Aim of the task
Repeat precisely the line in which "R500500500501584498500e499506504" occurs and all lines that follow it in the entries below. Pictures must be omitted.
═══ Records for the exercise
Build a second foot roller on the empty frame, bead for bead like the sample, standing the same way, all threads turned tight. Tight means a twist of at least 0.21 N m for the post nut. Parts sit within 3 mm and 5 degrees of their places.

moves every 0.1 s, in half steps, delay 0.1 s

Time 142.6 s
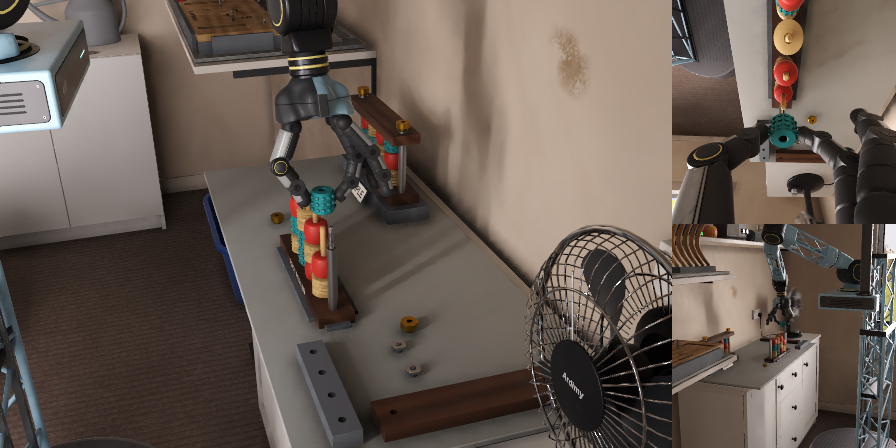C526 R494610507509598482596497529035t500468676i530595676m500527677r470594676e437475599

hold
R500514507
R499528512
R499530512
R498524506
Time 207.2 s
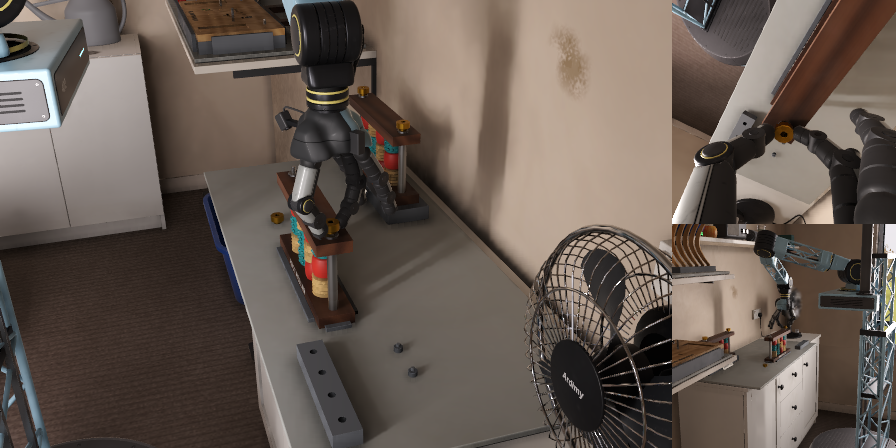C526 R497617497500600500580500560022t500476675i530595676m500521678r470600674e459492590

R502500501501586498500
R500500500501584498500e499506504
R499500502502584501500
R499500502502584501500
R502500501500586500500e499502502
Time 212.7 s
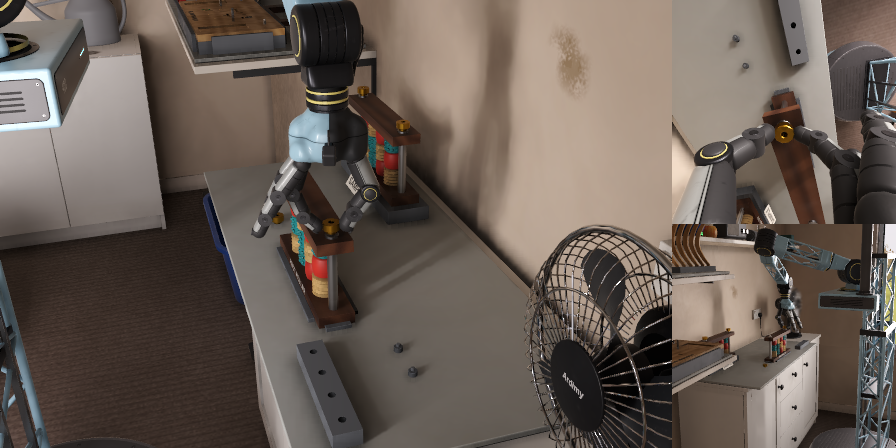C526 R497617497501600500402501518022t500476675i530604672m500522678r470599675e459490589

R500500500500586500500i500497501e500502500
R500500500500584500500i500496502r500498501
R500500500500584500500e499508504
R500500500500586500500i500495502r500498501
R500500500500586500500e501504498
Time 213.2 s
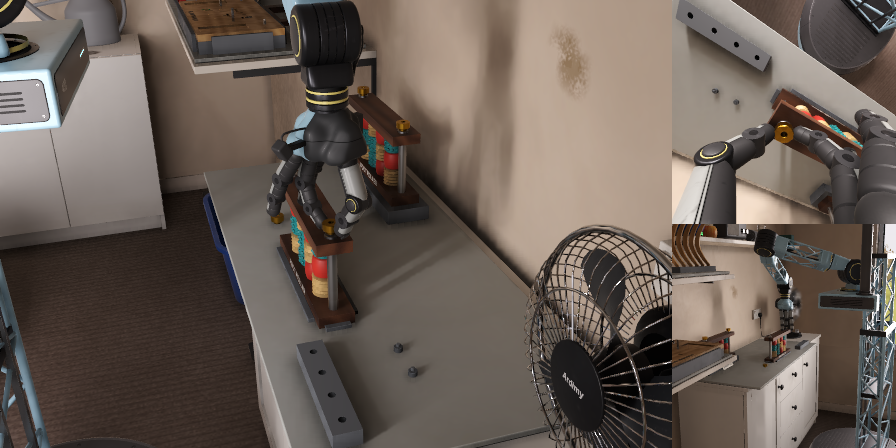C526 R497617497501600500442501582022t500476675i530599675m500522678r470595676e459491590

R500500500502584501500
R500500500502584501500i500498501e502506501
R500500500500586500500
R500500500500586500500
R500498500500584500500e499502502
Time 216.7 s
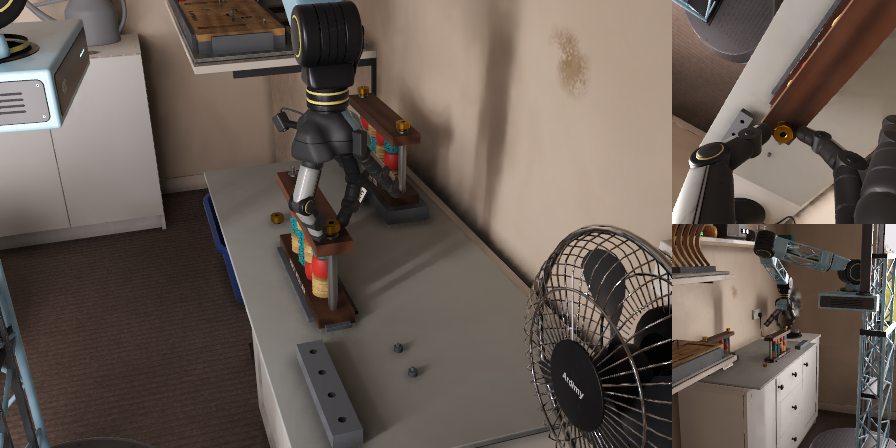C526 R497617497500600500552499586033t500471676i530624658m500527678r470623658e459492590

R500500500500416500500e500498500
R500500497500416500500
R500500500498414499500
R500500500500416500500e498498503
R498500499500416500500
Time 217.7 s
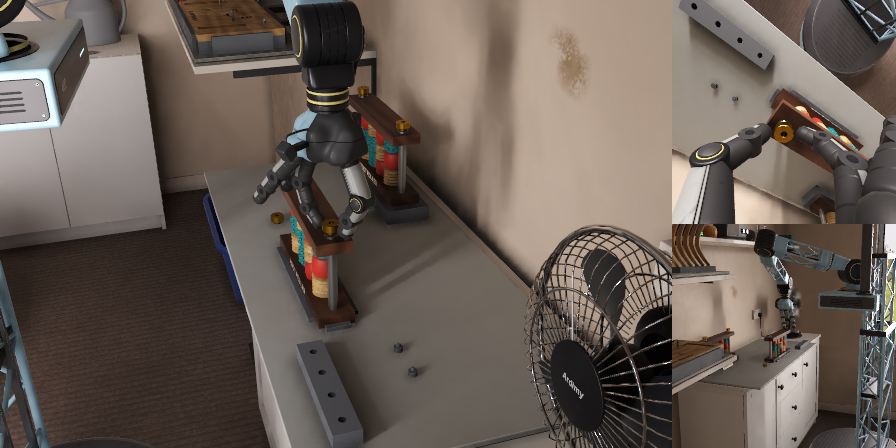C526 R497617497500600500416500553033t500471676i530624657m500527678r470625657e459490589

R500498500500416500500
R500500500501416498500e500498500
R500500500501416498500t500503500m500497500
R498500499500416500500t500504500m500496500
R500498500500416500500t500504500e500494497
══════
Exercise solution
R500500500501584498500e499506504
R499500502502584501500
R499500502502584501500
R502500501500586500500e499502502
Time 212.7 s
C526 R497617497501600500402501518022t500476675i530604672m500522678r470599675e459490589

R500500500500586500500i500497501e500502500
R500500500500584500500i500496502r500498501
R500500500500584500500e499508504
R500500500500586500500i500495502r500498501
R500500500500586500500e501504498
Time 213.2 s
C526 R497617497501600500442501582022t500476675i530599675m500522678r470595676e459491590

R500500500502584501500
R500500500502584501500i500498501e502506501
R500500500500586500500
R500500500500586500500
R500498500500584500500e499502502
Time 216.7 s
C526 R497617497500600500552499586033t500471676i530624658m500527678r470623658e459492590

R500500500500416500500e500498500
R500500497500416500500
R500500500498414499500
R500500500500416500500e498498503
R498500499500416500500
Time 217.7 s
C526 R497617497500600500416500553033t500471676i530624657m500527678r470625657e459490589

R500498500500416500500
R500500500501416498500e500498500
R500500500501416498500t500503500m500497500
R498500499500416500500t500504500m500496500
R500498500500416500500t500504500e500494497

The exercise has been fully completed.